A instituição policial justificou que não possui competência para deliberar de forma autônoma se os itens serão transferidos às Forças Armadas, eliminados ou repassados via doação

12/08/2026 às 11h28
Por: Marcela Mattiolli Colaboração para Felipeh Campos Fonte: Metrópoles
Compartilhe:
Reprodução: Fabio Rodrigues-Pozzebom/Agência Brasil
Reprodução: Fabio Rodrigues-Pozzebom/Agência Brasil

A Polícia Federal (PF) solicitou que o ministro Alexandre de Moraes, do Supremo Tribunal Federal (STF), determine qual providência será tomada em relação ao arsenal de armas, munições e pertences recolhidos e ligados ao ex-chefe de Estado Jair Bolsonaro (PL). O peticionamento foi protocolado no final da tarde de terça-feira (11).

A instituição policial justificou que não possui competência para deliberar de forma autônoma se os itens serão transferidos às Forças Armadas, eliminados ou repassados via doação. A PF argumenta que o confisco dos equipamentos derivou diretamente de uma determinação do magistrado, e não de uma investigação própria, cabendo unicamente a Moraes definir o encaminhamento dos objetos.

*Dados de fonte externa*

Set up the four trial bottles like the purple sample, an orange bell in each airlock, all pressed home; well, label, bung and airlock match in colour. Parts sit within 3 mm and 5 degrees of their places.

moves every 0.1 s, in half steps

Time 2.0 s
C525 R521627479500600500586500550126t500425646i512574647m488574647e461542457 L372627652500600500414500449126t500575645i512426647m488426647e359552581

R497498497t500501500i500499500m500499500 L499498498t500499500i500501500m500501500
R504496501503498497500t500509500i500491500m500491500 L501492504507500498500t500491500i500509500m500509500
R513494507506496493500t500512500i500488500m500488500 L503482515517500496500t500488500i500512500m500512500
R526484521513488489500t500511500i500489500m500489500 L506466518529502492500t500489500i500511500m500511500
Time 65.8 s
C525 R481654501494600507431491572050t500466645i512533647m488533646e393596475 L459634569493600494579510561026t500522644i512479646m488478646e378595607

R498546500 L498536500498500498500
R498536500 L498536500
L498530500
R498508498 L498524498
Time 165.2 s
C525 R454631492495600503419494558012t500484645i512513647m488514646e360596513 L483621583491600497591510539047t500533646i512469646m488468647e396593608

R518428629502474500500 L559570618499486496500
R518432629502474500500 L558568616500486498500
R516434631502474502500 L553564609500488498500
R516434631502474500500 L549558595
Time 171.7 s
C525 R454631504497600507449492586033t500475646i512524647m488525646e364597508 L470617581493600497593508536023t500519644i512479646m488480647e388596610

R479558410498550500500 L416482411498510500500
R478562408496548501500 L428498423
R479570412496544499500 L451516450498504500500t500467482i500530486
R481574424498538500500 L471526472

No momento, dez itens bélicos estão sob custódia da corporação, incluindo um modelo de espingarda estilizado com os tons da bandeira nacional, onde permanecerão armazenados até uma resolução judicial.

Relação do material recolhido:

  • Pistola Forjas Taurus, calibre .380 Automatic (permitido);

  • Pistola Forjas Taurus, calibre .40 Smith & Wesson (restrito);

  • Carabina/Fuzil Springfield Armory, calibre 7,62×51 mm (restrito);

  • Espingarda Typhoon, calibre 12 GA (restrito);

  • Espingarda Maestro Arms Company calibre .12;

  • Pistola Arex, calibre 9×19 mm Parabellum (restrito);

  • Pistola SIG-Sauer, calibre 9×19 mm Parabellum (restrito);

  • Espingarda Maestro Arms Company, calibre 12 GA (permitido);

  • Carabina/Fuzil Caracal, calibre 5,56×45 mm;

  • Pistola Caracal, calibre 9×19 mm Parabellum.

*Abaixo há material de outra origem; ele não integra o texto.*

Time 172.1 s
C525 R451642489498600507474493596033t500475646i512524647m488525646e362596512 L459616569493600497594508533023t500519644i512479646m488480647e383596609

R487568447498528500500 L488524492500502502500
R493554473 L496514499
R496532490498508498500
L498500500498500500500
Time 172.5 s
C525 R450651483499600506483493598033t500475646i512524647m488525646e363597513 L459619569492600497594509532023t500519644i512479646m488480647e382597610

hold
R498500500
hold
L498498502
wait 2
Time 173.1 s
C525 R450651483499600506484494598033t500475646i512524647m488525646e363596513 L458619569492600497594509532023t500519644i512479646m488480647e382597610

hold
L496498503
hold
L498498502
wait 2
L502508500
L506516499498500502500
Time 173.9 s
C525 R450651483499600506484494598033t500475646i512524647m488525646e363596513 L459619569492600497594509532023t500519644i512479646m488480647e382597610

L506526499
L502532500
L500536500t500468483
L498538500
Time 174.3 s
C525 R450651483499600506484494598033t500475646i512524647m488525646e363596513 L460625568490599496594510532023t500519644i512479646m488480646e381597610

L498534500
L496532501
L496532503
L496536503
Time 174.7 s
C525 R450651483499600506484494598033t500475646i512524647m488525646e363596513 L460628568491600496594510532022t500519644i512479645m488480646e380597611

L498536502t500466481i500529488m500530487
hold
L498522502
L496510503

Histórico da ação judicial

A intervenção na residência de Bolsonaro ocorreu em 6 de julho por mandado expedido por Moraes. A operação visava averiguar a localização exata das armas na propriedade do ex-mandatário após inconsistências sobre a posse do acautelamento.

O desdobramento deu-se depois que um equipamento registrado em nome do político foi encontrado com um profissional responsável por sua segurança privada. Bolsonaro declarou na ocasião que o profissional deixou o imóvel portando o armamento sem o seu consentimento prévio. O caso foi apurado pela Polícia Civil do Distrito Federal (PCDF), que decidiu pelo indiciamento do segurança Estácio Leite da Silva Filho.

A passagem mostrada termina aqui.